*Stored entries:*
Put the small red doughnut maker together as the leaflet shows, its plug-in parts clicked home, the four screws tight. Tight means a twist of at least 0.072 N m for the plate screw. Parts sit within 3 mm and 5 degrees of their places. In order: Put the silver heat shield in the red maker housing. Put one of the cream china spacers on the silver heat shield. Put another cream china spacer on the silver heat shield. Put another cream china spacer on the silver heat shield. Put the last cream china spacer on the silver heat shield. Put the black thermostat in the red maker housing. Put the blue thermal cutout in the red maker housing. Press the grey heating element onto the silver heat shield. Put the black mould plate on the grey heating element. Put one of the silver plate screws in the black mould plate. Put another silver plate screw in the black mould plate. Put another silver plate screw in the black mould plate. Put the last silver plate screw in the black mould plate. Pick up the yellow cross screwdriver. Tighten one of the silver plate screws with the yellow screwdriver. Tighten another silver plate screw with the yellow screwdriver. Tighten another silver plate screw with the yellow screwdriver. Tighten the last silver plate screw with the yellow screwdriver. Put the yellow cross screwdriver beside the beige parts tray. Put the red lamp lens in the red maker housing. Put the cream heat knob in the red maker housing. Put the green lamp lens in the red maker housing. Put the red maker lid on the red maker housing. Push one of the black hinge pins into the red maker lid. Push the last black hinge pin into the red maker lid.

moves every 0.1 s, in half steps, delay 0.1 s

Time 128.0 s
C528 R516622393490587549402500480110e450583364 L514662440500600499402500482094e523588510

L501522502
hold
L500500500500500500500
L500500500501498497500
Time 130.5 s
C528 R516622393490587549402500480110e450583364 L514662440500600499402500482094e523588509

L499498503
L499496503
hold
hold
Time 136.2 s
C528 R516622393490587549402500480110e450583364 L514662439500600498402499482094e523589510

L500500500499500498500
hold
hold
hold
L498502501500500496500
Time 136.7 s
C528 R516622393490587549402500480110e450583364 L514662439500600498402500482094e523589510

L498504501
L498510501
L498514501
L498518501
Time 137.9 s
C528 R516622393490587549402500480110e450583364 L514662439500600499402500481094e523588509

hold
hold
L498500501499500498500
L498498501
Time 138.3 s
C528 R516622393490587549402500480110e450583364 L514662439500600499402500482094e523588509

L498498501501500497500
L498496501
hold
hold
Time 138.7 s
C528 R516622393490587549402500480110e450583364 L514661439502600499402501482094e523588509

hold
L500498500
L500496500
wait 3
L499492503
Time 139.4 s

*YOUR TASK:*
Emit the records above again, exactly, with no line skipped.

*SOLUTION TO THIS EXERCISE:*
Put the small red doughnut maker together as the leaflet shows, its plug-in parts clicked home, the four screws tight. Tight means a twist of at least 0.072 N m for the plate screw. Parts sit within 3 mm and 5 degrees of their places. In order: Put the silver heat shield in the red maker housing. Put one of the cream china spacers on the silver heat shield. Put another cream china spacer on the silver heat shield. Put another cream china spacer on the silver heat shield. Put the last cream china spacer on the silver heat shield. Put the black thermostat in the red maker housing. Put the blue thermal cutout in the red maker housing. Press the grey heating element onto the silver heat shield. Put the black mould plate on the grey heating element. Put one of the silver plate screws in the black mould plate. Put another silver plate screw in the black mould plate. Put another silver plate screw in the black mould plate. Put the last silver plate screw in the black mould plate. Pick up the yellow cross screwdriver. Tighten one of the silver plate screws with the yellow screwdriver. Tighten another silver plate screw with the yellow screwdriver. Tighten another silver plate screw with the yellow screwdriver. Tighten the last silver plate screw with the yellow screwdriver. Put the yellow cross screwdriver beside the beige parts tray. Put the red lamp lens in the red maker housing. Put the cream heat knob in the red maker housing. Put the green lamp lens in the red maker housing. Put the red maker lid on the red maker housing. Push one of the black hinge pins into the red maker lid. Push the last black hinge pin into the red maker lid.

moves every 0.1 s, in half steps, delay 0.1 s

Time 128.0 s
C528 R516622393490587549402500480110e450583364 L514662440500600499402500482094e523588510

L501522502
hold
L500500500500500500500
L500500500501498497500
Time 130.5 s
C528 R516622393490587549402500480110e450583364 L514662440500600499402500482094e523588509

L499498503
L499496503
hold
hold
Time 136.2 s
C528 R516622393490587549402500480110e450583364 L514662439500600498402499482094e523589510

L500500500499500498500
hold
hold
hold
L498502501500500496500
Time 136.7 s
C528 R516622393490587549402500480110e450583364 L514662439500600498402500482094e523589510

L498504501
L498510501
L498514501
L498518501
Time 137.9 s
C528 R516622393490587549402500480110e450583364 L514662439500600499402500481094e523588509

hold
hold
L498500501499500498500
L498498501
Time 138.3 s
C528 R516622393490587549402500480110e450583364 L514662439500600499402500482094e523588509

L498498501501500497500
L498496501
hold
hold
Time 138.7 s
C528 R516622393490587549402500480110e450583364 L514661439502600499402501482094e523588509

hold
L500498500
L500496500
wait 3
L499492503
Time 139.4 s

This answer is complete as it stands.